While state regulatory reporting data for produced water is not exact, estimates suggest that the average WOR across the basin ranges between 1:1 and 4:1, with the highest ratios topping out at 10:1 in parts of the Delaware Basin. The utility of produced water is constrained by the tight rock from which it is produced, limiting opportunities to repurpose it for enhanced oil recovery and waterflooding. As a result, the bulk of Permian produced water makes its way to injection wells at varying depths for disposal. Permian water disposal is a multibillion dollar industry, and it is only getting bigger.
Supporting the movement and disposal of saltwater is an extensive and continuously evolving infrastructure, from a labyrinth of polyethylene gathering lines and pumping stations to ever-present fleets of trucks that pack the roads of West Texas and Southeast New Mexico. Increasing production intersects with increasing water disposal costs at a point where the break-even cost for new wells may render some portions of the basin uneconomic unless the region sees a step change in how efficiently water can be moved, disposed of, recycled and reused.
For an increasing number of producers, the trend has been to jettison their water management activities and completely outsource dispatch, fleet management, and the associated general and administrative and technology costs. Instead, they are leveraging the economy of scale of midstream service providers to reduce their infrastructure capital and water management costs.
Figure 1 shows each state’s relative contributions on a percentage basis to total U.S. produced water. Not surprisingly, Texas accounts for 44% of all U.S. produced water, driven primarily by Permian Basin oil production operations.

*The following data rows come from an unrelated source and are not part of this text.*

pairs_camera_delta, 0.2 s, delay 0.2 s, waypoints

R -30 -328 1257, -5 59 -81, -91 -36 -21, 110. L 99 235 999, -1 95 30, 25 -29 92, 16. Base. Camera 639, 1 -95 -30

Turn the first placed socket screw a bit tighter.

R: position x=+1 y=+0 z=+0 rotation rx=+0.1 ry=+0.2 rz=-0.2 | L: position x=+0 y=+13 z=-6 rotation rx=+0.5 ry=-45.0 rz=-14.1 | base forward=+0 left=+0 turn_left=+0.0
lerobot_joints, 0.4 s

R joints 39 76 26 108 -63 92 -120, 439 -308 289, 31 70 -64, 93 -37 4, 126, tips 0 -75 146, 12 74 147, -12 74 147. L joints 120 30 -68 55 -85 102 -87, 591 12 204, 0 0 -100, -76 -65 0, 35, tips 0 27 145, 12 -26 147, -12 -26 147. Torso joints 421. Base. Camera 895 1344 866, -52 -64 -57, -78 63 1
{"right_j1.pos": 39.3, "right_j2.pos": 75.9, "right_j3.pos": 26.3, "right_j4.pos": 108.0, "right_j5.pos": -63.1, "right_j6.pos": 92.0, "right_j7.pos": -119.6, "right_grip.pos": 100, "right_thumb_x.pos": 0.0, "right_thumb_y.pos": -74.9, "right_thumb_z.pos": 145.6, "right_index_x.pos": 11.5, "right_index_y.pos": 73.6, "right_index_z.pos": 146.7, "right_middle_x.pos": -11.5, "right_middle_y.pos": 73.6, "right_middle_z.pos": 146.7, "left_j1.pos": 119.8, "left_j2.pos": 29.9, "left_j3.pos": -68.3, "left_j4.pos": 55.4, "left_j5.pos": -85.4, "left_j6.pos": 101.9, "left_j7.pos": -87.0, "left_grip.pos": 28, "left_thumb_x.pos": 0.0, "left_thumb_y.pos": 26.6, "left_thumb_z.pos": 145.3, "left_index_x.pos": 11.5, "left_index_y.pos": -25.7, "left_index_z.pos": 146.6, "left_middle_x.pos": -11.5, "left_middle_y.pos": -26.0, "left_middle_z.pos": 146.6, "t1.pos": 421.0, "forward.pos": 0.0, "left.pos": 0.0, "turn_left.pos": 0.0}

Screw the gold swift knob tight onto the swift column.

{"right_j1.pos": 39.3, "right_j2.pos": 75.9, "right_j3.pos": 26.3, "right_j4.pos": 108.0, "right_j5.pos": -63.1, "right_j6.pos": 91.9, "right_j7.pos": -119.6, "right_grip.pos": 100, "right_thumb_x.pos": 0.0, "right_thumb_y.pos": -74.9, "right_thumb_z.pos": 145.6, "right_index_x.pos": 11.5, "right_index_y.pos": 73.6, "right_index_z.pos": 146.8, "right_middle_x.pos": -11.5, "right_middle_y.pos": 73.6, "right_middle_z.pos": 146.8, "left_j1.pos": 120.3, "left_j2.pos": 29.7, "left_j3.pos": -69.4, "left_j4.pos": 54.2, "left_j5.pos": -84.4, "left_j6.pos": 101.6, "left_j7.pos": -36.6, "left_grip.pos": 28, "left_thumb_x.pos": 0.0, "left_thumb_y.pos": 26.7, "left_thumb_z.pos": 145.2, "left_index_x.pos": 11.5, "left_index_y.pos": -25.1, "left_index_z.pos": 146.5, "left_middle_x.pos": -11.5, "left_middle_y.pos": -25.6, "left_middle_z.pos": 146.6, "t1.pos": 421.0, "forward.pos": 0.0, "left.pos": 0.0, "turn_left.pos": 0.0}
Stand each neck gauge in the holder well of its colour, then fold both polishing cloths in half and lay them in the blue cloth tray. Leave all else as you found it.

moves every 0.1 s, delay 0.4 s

At a time when water management and the environmental impact of oil and gas operations are receiving increased scrutiny from shareholders, capital providers and other stakeholders, saltwater disposal is linked to emissions and an operator’s environment, social and governance score. Indeed, lowering water management costs must also include lowering the environmental impact of transportation and disposal, underscoring the utility of repurposing produced water for reuse in oil and gas operations, agriculture and other applications that transform something that should be disposed of into a valuable commodity.Producers are getting out of the saltwater disposal business to reduce their costs, effectively shifting the burden of optimizing financial and ESG costs to midstream companies. How companies manage the flow of their digital systems to automate processes and generate business insights is as important as managing the physical flow of water. To this end, integrated water management companies and water carriers are deploying digital oil field strategies that reduce costs and enhance ESG for producers.
Optimizing Water Management
Consider, for example, the water management needs of a new well pad that started production in Howard County, Tx. Hundreds of thousands of barrels of water were pumped into each well during hydraulic fracturing (upward of 15 million barrels per well are pumped in some areas of the Permian Basin) on pads that generally range anywhere from four to 10 wells a pad. Much of the fluid pumped into each well during fracturing now is returning to the surface during the flowback process. This is where produced water management starts, and following initial flowback, the operator of the new well pad will need to take away anywhere from 16,000 to 48,000 barrels of water a day at its peak. With a hauling capacity of around 200 barrels per truck, it would take up to 240 trucks a day to haul the produced saltwater away.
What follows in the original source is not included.